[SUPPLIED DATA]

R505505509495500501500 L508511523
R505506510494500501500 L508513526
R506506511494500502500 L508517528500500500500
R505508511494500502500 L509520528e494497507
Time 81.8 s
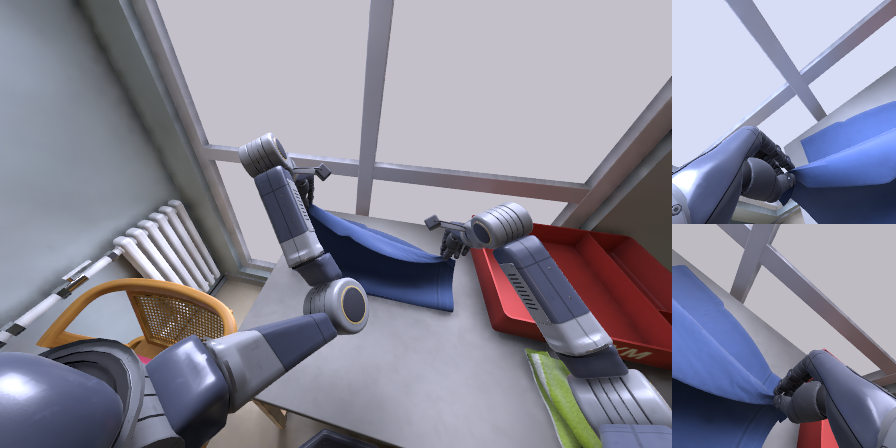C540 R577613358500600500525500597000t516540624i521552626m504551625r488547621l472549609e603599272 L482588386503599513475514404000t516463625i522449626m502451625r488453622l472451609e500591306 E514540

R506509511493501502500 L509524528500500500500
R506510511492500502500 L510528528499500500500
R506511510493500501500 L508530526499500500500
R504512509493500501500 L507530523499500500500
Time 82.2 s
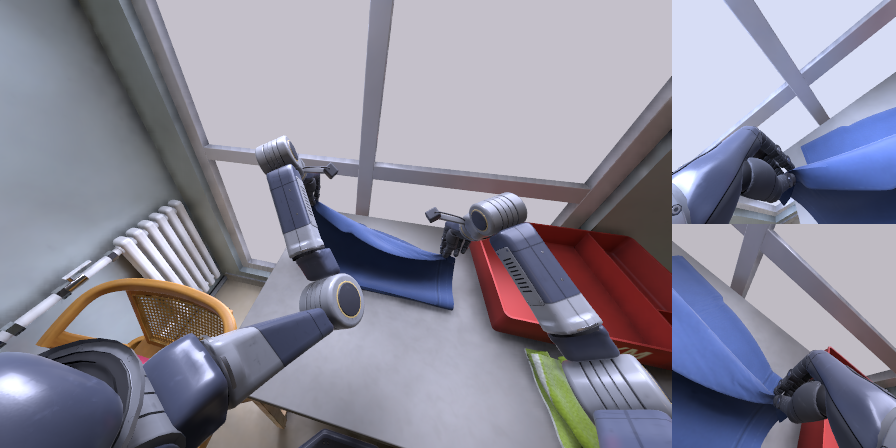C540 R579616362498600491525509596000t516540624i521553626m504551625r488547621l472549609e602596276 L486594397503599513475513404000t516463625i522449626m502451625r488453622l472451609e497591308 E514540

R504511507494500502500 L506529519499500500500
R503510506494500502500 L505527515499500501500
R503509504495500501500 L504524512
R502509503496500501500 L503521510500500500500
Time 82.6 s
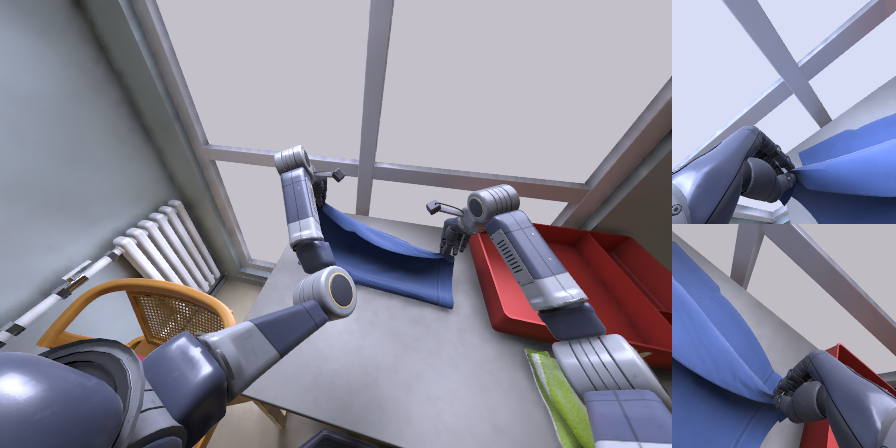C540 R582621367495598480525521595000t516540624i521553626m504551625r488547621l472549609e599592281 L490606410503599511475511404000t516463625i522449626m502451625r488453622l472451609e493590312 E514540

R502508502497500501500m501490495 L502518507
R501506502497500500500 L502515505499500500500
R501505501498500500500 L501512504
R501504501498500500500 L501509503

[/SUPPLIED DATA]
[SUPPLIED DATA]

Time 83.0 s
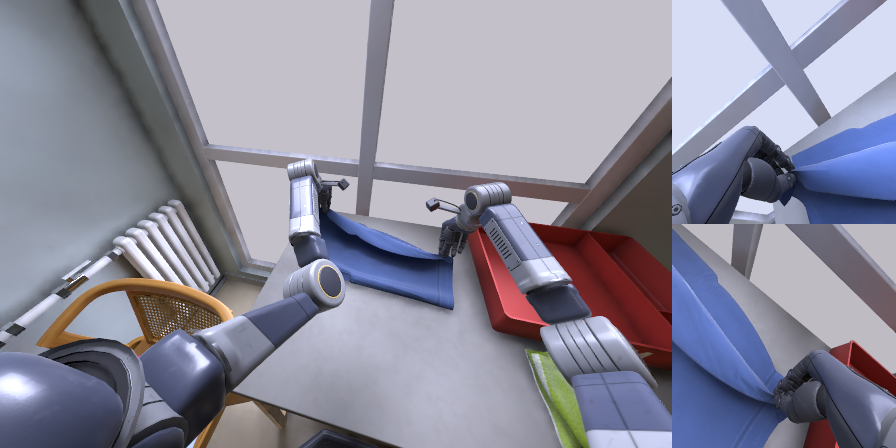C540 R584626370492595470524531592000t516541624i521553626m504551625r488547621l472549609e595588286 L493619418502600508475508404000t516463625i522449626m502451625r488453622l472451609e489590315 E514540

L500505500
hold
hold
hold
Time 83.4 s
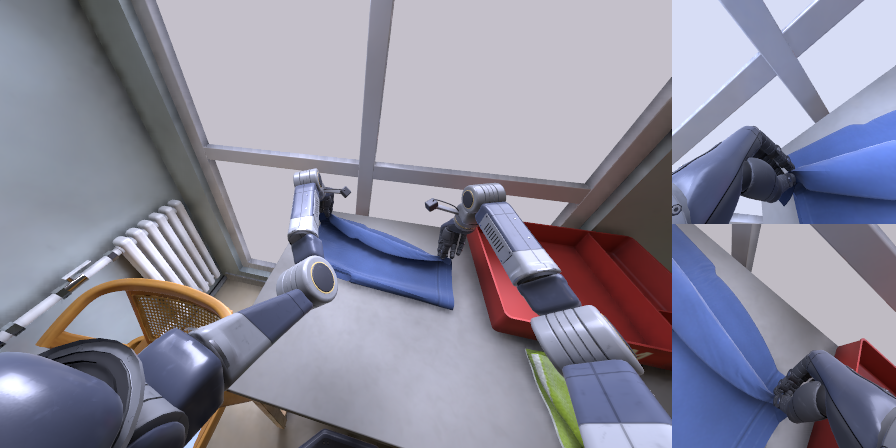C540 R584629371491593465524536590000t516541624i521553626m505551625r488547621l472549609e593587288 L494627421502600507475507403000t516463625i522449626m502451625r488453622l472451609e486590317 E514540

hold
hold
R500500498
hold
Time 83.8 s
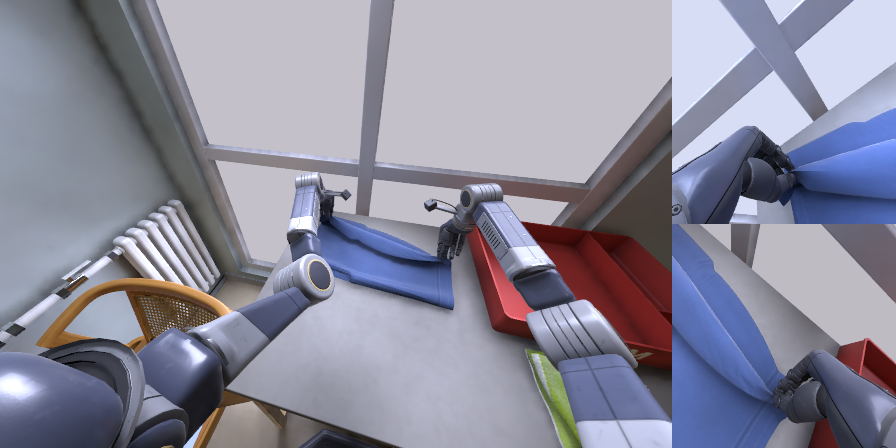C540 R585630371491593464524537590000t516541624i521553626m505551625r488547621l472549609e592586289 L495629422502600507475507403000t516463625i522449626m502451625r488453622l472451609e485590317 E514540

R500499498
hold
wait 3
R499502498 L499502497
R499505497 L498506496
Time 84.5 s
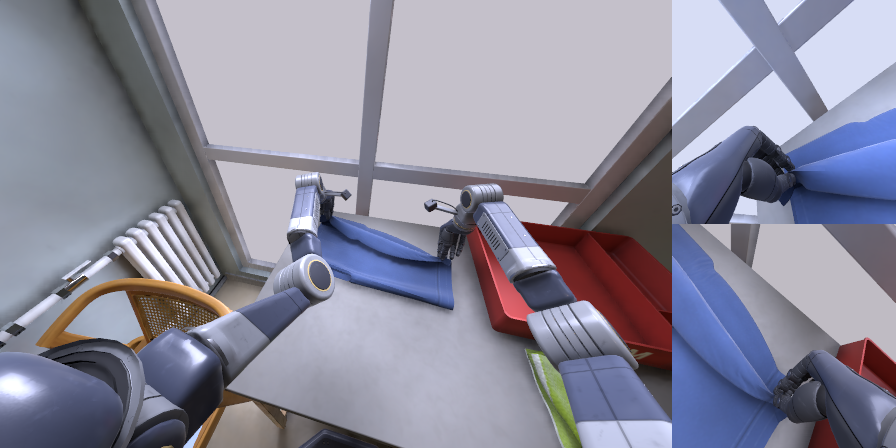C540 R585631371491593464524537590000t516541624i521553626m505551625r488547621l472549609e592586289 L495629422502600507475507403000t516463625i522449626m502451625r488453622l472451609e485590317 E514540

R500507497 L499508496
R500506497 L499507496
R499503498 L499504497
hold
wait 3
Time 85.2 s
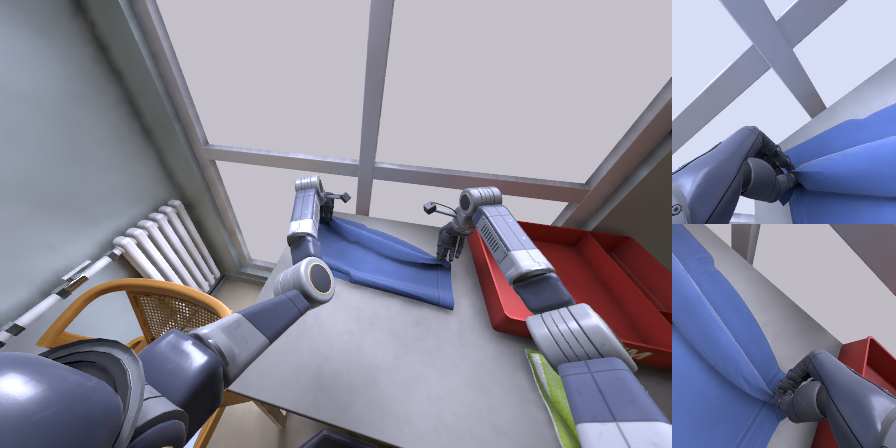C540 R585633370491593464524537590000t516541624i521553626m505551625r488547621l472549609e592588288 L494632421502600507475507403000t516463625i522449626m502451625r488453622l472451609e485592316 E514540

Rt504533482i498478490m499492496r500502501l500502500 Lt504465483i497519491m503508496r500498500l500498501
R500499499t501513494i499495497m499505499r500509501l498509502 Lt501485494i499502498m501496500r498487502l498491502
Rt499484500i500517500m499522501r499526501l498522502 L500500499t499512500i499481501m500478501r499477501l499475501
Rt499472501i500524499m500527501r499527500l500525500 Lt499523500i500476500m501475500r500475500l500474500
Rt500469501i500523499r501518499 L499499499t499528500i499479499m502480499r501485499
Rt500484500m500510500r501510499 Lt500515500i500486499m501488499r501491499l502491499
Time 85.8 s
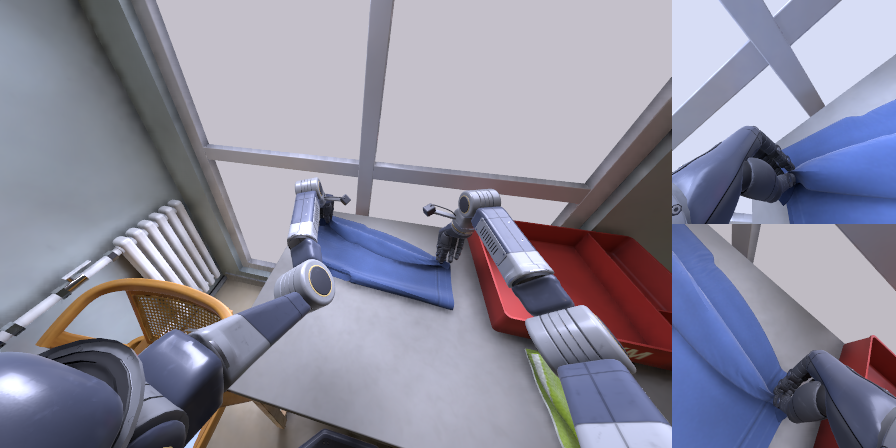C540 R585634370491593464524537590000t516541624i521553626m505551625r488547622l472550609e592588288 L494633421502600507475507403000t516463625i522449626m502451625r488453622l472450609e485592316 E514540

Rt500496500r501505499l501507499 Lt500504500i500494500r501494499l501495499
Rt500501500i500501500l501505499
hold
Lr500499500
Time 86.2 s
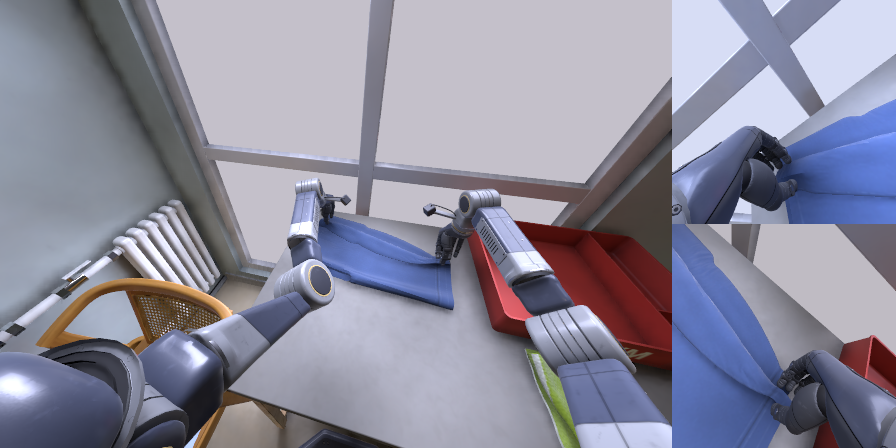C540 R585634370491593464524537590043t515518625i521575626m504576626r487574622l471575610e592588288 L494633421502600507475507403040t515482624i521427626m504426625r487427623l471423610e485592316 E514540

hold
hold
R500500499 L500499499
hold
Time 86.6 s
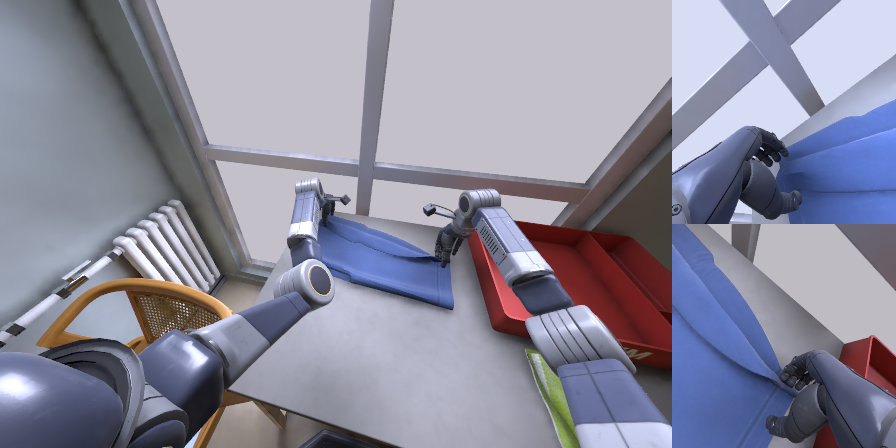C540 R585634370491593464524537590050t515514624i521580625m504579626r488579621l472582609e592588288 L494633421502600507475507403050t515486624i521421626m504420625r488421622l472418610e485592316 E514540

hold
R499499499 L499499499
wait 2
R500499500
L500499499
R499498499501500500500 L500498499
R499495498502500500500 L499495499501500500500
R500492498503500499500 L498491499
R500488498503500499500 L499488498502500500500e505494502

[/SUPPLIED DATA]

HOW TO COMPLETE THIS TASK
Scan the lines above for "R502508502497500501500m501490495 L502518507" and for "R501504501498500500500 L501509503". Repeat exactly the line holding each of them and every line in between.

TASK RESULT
R502508502497500501500m501490495 L502518507
R501506502497500500500 L502515505499500500500
R501505501498500500500 L501512504
R501504501498500500500 L501509503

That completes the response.